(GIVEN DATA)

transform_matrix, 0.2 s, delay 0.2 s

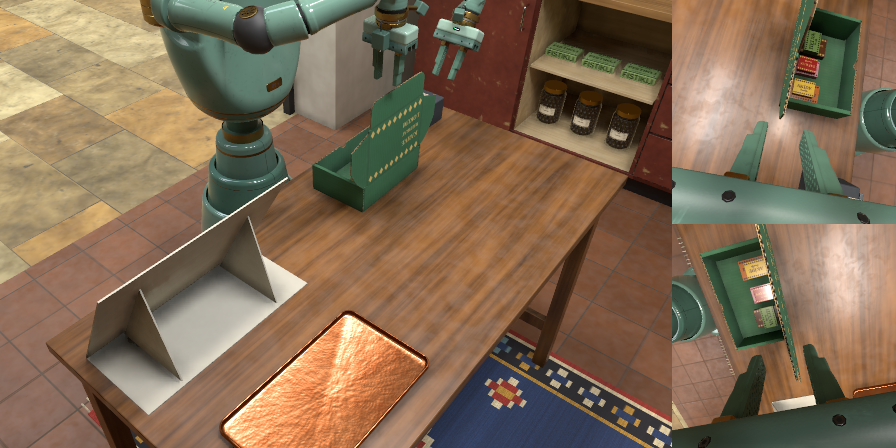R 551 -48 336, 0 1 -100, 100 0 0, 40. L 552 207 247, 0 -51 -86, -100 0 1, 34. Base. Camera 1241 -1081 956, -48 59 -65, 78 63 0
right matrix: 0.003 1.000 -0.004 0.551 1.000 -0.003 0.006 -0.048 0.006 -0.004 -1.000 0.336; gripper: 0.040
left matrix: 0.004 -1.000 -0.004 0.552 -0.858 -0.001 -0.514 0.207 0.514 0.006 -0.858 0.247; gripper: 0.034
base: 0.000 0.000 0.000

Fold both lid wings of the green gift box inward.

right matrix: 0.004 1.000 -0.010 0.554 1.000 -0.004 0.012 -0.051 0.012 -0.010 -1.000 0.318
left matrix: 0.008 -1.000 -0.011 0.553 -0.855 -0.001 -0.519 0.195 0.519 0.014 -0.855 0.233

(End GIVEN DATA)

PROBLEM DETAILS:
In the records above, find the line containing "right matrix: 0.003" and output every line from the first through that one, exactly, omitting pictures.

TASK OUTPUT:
transform_matrix, 0.2 s, delay 0.2 s

R 551 -48 336, 0 1 -100, 100 0 0, 40. L 552 207 247, 0 -51 -86, -100 0 1, 34. Base. Camera 1241 -1081 956, -48 59 -65, 78 63 0
right matrix: 0.003 1.000 -0.004 0.551 1.000 -0.003 0.006 -0.048 0.006 -0.004 -1.000 0.336; gripper: 0.040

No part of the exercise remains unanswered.